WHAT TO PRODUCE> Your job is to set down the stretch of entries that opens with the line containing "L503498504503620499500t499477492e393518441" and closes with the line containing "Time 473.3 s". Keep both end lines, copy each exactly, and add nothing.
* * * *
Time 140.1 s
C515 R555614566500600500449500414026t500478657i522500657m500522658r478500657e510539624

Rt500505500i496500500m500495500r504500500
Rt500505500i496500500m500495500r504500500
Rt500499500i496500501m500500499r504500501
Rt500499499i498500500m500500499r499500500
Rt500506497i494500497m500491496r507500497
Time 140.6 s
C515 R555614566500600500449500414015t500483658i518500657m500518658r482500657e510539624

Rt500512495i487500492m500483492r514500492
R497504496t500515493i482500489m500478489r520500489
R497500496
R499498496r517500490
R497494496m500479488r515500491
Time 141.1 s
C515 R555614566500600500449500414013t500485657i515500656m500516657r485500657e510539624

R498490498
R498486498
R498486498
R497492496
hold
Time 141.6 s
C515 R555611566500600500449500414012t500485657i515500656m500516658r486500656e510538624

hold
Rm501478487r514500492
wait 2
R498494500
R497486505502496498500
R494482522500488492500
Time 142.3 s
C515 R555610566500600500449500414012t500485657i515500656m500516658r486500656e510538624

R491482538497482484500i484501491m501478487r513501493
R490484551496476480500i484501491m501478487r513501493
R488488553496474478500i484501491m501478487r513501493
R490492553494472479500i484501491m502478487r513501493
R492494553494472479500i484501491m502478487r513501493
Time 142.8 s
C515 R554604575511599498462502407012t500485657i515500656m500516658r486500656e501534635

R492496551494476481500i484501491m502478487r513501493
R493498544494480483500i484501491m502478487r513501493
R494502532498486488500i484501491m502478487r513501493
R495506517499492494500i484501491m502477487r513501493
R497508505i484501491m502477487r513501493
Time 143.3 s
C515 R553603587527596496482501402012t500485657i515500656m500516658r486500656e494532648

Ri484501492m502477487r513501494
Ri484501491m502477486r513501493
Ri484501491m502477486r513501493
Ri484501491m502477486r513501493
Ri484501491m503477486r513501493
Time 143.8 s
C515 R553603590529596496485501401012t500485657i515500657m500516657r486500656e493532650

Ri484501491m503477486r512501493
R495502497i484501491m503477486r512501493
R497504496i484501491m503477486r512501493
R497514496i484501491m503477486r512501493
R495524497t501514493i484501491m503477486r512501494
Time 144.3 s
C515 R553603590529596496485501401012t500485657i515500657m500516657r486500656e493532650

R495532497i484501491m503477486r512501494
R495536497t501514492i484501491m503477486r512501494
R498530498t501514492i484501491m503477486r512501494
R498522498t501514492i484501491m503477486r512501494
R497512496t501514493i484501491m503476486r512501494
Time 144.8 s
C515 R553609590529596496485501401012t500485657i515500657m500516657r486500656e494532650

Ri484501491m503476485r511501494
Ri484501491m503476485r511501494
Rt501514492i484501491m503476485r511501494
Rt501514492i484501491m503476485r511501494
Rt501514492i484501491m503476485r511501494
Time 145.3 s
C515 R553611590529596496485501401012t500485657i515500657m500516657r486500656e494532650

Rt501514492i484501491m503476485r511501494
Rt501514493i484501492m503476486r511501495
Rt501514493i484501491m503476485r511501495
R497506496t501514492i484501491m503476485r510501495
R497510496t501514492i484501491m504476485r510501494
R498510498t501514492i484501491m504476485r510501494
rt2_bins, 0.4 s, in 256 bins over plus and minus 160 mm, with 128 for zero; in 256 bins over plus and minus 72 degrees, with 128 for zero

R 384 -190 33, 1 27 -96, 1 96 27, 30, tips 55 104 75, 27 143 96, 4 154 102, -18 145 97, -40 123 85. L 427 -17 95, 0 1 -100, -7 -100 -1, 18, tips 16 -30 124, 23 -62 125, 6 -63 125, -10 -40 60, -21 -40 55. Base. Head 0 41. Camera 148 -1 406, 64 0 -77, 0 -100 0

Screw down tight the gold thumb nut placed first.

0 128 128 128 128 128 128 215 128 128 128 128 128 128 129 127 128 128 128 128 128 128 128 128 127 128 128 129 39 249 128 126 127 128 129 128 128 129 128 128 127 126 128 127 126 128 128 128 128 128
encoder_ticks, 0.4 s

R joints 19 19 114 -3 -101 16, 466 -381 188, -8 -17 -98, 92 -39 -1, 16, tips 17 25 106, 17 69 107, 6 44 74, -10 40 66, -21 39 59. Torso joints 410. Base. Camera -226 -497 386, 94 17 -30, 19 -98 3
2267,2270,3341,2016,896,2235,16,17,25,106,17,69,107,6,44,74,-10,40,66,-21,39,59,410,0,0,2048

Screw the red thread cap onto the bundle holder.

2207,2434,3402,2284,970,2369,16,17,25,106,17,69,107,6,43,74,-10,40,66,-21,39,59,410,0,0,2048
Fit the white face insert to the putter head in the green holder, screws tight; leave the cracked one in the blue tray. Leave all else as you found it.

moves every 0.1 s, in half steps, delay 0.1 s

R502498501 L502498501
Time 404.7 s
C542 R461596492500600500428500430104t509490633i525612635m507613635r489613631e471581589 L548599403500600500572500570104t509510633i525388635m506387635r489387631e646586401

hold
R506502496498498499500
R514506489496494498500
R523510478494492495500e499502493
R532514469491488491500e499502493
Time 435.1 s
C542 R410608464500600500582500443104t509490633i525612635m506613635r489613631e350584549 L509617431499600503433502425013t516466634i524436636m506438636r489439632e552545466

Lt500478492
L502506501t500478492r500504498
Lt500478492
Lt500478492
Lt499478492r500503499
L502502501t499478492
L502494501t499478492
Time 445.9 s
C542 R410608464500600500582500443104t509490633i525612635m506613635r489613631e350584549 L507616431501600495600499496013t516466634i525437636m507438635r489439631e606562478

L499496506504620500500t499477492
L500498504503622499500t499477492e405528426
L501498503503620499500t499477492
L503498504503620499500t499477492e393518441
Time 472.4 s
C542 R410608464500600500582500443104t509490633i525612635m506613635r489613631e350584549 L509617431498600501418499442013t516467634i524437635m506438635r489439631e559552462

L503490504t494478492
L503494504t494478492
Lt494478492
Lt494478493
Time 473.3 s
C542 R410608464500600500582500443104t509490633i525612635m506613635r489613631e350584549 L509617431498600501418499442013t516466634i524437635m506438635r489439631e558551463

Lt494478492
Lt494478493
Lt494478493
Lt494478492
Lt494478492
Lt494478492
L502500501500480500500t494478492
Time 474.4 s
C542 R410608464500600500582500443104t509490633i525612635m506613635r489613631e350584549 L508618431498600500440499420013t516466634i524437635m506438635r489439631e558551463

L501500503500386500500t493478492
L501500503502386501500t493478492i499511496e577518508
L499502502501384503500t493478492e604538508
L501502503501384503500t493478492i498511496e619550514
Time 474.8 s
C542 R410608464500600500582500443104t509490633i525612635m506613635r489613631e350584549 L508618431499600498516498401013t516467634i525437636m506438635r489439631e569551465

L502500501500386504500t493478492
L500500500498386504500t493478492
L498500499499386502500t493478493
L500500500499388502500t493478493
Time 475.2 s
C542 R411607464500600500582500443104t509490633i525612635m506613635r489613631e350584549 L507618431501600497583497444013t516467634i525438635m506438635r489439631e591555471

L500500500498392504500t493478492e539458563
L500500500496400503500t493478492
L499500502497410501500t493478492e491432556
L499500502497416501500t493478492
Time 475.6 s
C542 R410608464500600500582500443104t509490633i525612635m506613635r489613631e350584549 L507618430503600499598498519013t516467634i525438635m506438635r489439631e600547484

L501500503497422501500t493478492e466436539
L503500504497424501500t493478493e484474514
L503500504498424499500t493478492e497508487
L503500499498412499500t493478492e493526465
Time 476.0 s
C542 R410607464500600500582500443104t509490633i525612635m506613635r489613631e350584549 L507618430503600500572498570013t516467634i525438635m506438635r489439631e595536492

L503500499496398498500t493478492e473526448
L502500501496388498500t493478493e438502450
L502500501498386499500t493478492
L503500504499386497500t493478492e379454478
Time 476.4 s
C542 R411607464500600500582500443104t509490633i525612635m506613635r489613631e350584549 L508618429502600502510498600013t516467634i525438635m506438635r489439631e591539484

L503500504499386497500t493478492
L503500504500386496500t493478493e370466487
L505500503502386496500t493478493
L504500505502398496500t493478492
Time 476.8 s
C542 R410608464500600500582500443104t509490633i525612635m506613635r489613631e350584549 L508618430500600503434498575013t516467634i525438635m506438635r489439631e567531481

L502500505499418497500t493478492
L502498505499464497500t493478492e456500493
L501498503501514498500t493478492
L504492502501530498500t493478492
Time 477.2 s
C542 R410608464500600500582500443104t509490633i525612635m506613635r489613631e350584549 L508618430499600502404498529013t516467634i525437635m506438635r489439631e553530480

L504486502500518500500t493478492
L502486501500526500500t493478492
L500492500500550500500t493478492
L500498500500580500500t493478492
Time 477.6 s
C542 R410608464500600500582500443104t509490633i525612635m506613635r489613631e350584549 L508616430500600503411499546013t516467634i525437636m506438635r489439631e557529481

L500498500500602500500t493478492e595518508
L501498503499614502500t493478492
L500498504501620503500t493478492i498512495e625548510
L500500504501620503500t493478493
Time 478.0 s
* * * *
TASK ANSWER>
L503498504503620499500t499477492e393518441
Time 472.4 s
C542 R410608464500600500582500443104t509490633i525612635m506613635r489613631e350584549 L509617431498600501418499442013t516467634i524437635m506438635r489439631e559552462

L503490504t494478492
L503494504t494478492
Lt494478492
Lt494478493
Time 473.3 s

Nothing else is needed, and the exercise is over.